Caravan (2025)
Movie 2025 Zuzana Kirchnerová

Caravan (2025)

N/A /10
100% Critics
1h 40m
Overwhelmed by motherhood, Ester steals a caravan and flees to southern Italy with her son David, with an intellectual disability. They meet a young drifter whose open heart transforms their makeshift family into something freer, lighter, and full of unexpected hope.

When Caravan premiered in the Un Certain Regard section at Cannes in May 2025, it arrived as something quietly radical: a film about escape that doesn’t romanticize running away, but instead explores what happens when we stop running and start living. Director Zuzana Kirchnerová had crafted a work that sits at the intersection of personal crisis and unexpected grace—a story about a mother who steals a caravan to flee her overwhelming life, only to discover that freedom comes not from distance, but from connection.

The setup sounds almost cinematic in its desperation: Ester, played with raw vulnerability by Anna Geislerová, is drowning in motherhood. She’s exhausted, resentful of her limitations, trapped by responsibility. So she does something impulsive and desperate—she takes a caravan and drives south with her teenage son David, who has an intellectual disability. It’s the kind of transgressive act that could easily tip into melodrama, but Kirchnerová never lets the film indulge in self-pity. Instead, she builds something more interesting: a portrait of two people learning to actually see each other.

What makes this film resonate is its refusal to sentimentalize disability. David Vodstrčil’s performance avoids the pitfalls of inspiration-narrative acting. His character isn’t there to teach Ester (and by extension, the audience) a lesson about acceptance. He’s a person—complicated, sometimes difficult, sometimes joyful. The relationship between Geislerová and Vodstrčil has a credibility that emerges from genuine interaction rather than performance. You believe these are people who’ve lived together, with all the friction and affection that entails.

The film’s tonal landscape deserves attention. At 100 minutes minutes, it moves with deliberate pacing—not rushed, but not languid either. There’s urgency without desperation. Kirchnerová uses southern Italy as more than backdrop; the landscape becomes a space where normal social rules loosen, where a makeshift family of three can exist without judgment.

> The arrival of the young drifter (Juliana Oľhová) is the narrative turning point that transforms the film from escape story into something more hopeful. This character doesn’t arrive to fix things, but to open them. Her presence allows Ester to begin understanding that parenthood doesn’t have to mean self-erasure, and that connection can be light rather than burdensome.

The collaboration between the creative team is worth noting:

  • Kirchnerová’s directorial approach privileges observation over explanation—she lets scenes breathe and characters surprise you
  • Geislerová’s performance balances Ester’s selfishness with her genuine love for her son; she’s not reformed by the story, but transformed
  • Vodstrčil and Oľhová create a dynamic that shifts the entire emotional architecture of the film
  • The production design keeps things tactile and real—no artifice, just the worn interior of a caravan and the heat of summer

Since its theatrical release in the Czech Republic on August 28, 2025, Caravan has accumulated a /10 rating from votes. These numbers tell us something important: the film doesn’t have the kind of consensus that comes from broad appeal or easy answers. It’s a film that divides viewers, which is often the mark of something saying something specific rather than universal. Some viewers find its ambiguity frustrating; others find it honest.

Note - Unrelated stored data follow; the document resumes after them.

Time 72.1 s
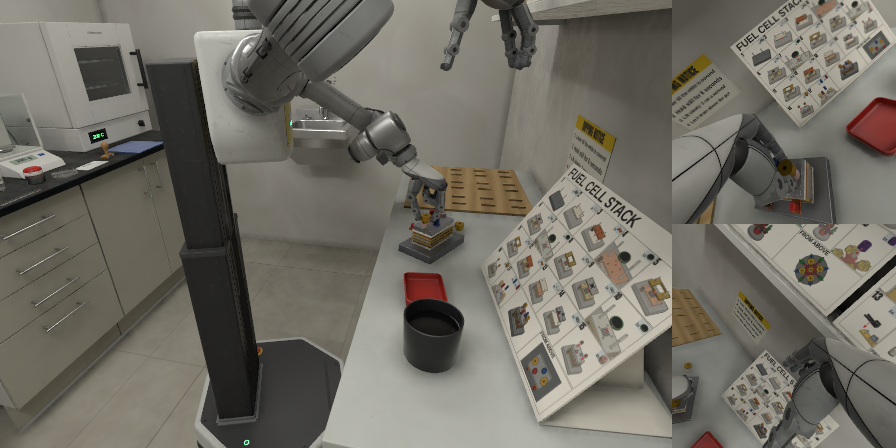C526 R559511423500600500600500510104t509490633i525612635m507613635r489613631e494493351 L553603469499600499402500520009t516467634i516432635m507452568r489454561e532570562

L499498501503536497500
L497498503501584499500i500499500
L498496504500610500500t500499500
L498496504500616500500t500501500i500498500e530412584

The film’s significance lies in how it handles themes that matter: disability representation without condescension, motherhood without glorification, and family formation that isn’t biological. It arrives at a moment when cinema is still learning how to tell these stories without falling into predetermined emotional beats. Kirchnerová refuses the obvious moves. There’s no scene where Ester breaks down and admits she was wrong. There’s no moment where David performs gratitude for his mother’s sacrifice. Instead, there’s something subtler: the quiet recognition that they can coexist with less friction when they stop demanding that each other fill the void of their own dissatisfaction.

What will matter about Caravan in the coming years isn’t box office (the film earned limited theatrical release against a undisclosed budget) but how it expands the space for films that trust their audiences to sit with complicated feelings. It doesn’t wrap itself in the language of healing or transformation because real life rarely works that cleanly. Instead, it suggests something more modest and more true: that sometimes the best we can do is travel together, and that traveling together is enough.

The film represents the kind of work that emerges from smaller film industries and regional cinemas—the Czech production, with its collaborators across Europe, made by people more interested in emotional truth than commercial calculation. As global cinema continues to contract around franchises and proven IP, films like Caravan become increasingly vital. They remind us why we watch movies at all: to see ourselves reflected, to witness human complexity, to believe that stories matter because people matter.